而且朝臣們已經逐漸從震驚當中回過神來了——這幾日來告病的可不隻有樂成一人,還有丞相任宮……還有大将軍霍光!
大将軍那還沒有被焐熱的“丹書鐵券”,不會今日就要用掉一次吧?
偌大的朝堂上,沒有一人敢站出來爲樂成說話。
霍光看了看對面的田延年和蘇昌,這是朝堂上所剩不多的鐵杆霍黨了,但是對方低着頭,作出“兩耳不聞窗外事”的模樣。
十幾年來,霍光第一次感受到了一絲孤獨和落寞。沒有霍黨的支持,天子又剛剛親政,這朝堂居然變得如此陌生。

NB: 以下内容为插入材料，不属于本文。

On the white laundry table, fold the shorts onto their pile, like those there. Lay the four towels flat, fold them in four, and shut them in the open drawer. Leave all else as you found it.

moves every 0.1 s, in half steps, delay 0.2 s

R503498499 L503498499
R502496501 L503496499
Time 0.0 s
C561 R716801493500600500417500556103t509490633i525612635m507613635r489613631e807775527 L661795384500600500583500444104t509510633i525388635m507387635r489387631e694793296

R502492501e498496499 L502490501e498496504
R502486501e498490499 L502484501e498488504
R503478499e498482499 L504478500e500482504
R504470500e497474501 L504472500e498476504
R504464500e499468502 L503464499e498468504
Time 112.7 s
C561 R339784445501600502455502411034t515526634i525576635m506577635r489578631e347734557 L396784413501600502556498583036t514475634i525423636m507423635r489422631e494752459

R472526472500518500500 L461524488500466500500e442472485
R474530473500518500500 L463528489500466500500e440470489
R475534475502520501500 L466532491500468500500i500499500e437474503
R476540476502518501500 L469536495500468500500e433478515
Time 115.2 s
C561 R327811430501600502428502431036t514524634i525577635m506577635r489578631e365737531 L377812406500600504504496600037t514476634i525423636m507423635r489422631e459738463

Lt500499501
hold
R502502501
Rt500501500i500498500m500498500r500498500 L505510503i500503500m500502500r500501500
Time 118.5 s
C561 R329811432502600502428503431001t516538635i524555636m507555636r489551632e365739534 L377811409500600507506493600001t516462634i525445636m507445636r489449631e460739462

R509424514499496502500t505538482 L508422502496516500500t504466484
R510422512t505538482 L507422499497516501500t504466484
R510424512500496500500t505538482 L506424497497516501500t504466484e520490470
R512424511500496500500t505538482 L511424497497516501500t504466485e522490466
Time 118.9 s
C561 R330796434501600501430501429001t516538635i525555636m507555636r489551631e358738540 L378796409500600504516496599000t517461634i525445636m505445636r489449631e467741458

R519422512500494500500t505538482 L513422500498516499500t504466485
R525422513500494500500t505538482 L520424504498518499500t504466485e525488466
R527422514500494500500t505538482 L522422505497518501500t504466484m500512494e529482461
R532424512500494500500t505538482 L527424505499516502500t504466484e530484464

“仲父,朕有些拿不定主意,還請仲父給朕一個指點。”劉賀再次波瀾不驚地問道。
霍光仍然很淡定,但是對樂成已經是由怨生恨了。
要不是樂成背着自己,想偷偷去燒天子的竈,暗中改換門庭,也不會惹出這樣一個亂子。
那不隻是愚蠢了,而是不忠了!
霍光咬着牙下了一個決心,這樣的不忠于自己的人,根本就不值得保!
他也有辦法讓這樂成将此事自己扛下來,不要再攀咬出其他的人。
“既然有人告劾,陛下應當嚴查。”霍光說道。
“好!仲父說得好!”劉賀拍案而起。
“廷尉李光,衛尉王吉!”劉賀點了将。
“微臣在!”兩人站了出來。
“王吉立刻調集南宮劍戟士,圍住太常寺後宅,捉拿太常樂成,押往诏獄!”
“唯!”
“李光回廷尉寺審訊樂成,挖出他在長安城所有的家财!”
“唯!”
算家訾,在大漢不是一件稀罕的事情,也不是一件難事。
因爲征收的賦稅當中有一項爲“算缗”,就是要按照财産多少來繳納的。
商人的家訾要自報數量,其他人可以向府衙舉報其瞞報,如果查明,舉報者可分走一半,大部分人是不敢瞞報的。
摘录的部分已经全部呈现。